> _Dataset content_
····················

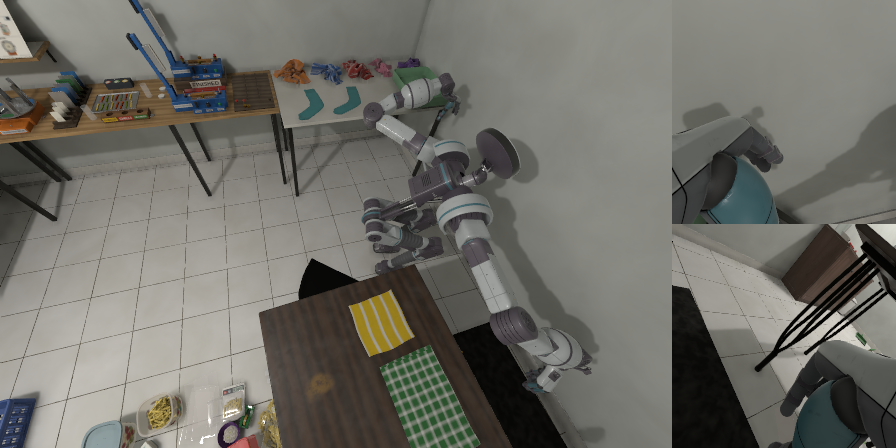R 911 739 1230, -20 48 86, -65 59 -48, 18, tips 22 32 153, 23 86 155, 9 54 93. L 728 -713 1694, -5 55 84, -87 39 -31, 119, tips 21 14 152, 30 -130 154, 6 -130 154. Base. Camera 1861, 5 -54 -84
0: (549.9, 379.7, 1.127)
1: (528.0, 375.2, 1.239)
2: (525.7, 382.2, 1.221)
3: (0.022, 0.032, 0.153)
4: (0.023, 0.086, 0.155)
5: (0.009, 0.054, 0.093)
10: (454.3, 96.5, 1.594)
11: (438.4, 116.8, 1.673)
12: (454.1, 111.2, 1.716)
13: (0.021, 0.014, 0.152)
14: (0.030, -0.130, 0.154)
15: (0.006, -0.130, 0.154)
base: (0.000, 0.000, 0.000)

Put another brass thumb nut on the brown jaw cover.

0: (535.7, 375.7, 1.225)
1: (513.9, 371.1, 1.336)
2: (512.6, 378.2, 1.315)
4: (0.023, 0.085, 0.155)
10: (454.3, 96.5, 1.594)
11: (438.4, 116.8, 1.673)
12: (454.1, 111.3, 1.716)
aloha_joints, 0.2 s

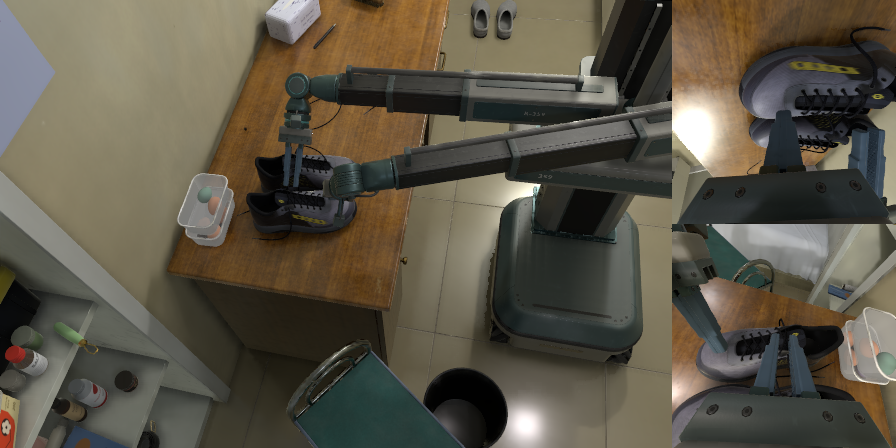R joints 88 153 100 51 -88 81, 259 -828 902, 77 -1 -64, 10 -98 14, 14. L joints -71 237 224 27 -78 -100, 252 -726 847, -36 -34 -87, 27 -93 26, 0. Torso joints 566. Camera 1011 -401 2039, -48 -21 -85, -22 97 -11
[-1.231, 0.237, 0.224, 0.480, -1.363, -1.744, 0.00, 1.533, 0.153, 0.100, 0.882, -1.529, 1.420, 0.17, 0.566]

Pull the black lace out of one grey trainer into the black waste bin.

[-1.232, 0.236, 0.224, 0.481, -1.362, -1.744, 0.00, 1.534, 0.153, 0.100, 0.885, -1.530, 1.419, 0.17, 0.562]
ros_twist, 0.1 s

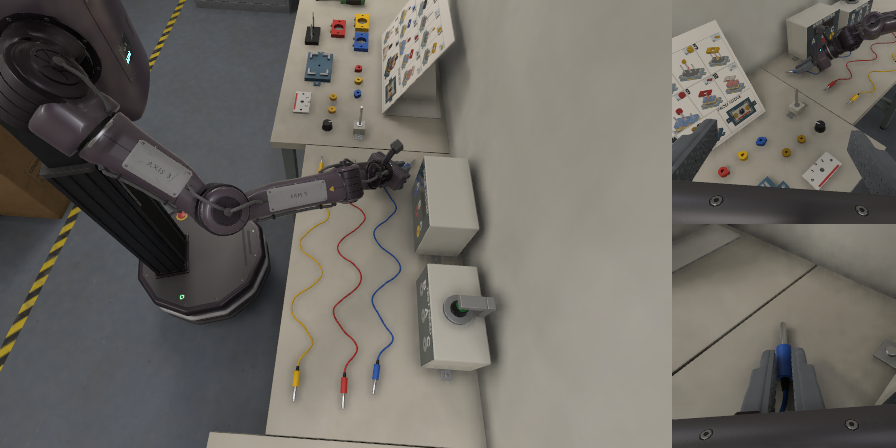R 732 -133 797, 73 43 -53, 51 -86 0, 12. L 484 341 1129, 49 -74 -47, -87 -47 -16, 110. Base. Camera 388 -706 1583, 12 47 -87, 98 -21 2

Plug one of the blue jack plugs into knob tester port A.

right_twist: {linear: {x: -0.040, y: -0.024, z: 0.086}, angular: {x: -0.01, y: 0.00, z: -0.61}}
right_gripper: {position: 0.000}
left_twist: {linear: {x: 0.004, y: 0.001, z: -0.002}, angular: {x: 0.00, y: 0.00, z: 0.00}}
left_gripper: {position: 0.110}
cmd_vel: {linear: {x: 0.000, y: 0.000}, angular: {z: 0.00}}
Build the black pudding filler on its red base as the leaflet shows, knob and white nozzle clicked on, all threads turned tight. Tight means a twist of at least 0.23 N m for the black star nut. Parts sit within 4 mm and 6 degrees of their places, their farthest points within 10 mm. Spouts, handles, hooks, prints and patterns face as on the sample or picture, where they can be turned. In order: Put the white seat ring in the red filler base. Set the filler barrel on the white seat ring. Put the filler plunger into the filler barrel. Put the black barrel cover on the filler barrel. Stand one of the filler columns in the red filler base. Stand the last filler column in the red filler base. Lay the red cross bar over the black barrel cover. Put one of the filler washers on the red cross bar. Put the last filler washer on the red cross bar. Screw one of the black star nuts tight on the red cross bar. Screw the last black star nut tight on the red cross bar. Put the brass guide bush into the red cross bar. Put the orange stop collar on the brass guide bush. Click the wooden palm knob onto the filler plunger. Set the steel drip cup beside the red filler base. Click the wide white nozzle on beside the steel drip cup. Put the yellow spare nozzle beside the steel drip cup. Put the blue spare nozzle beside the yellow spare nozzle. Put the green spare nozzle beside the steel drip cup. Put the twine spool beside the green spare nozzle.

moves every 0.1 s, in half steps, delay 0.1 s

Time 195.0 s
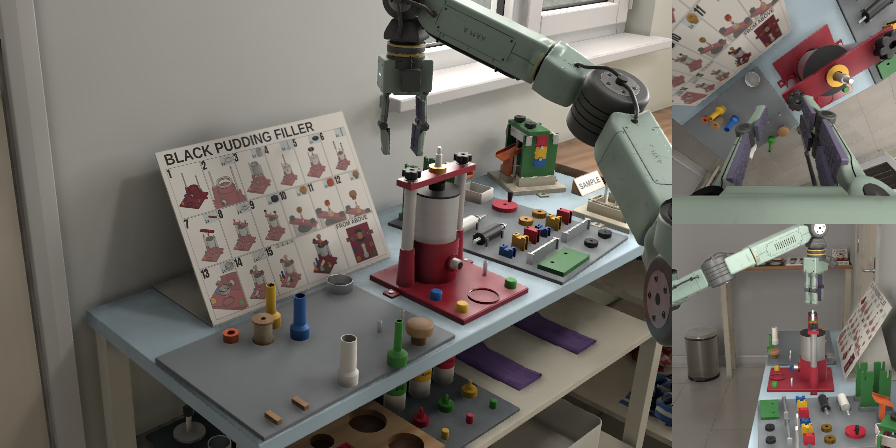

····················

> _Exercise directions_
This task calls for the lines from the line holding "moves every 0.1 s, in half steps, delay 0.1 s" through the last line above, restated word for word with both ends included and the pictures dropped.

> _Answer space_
moves every 0.1 s, in half steps, delay 0.1 s

Time 195.0 s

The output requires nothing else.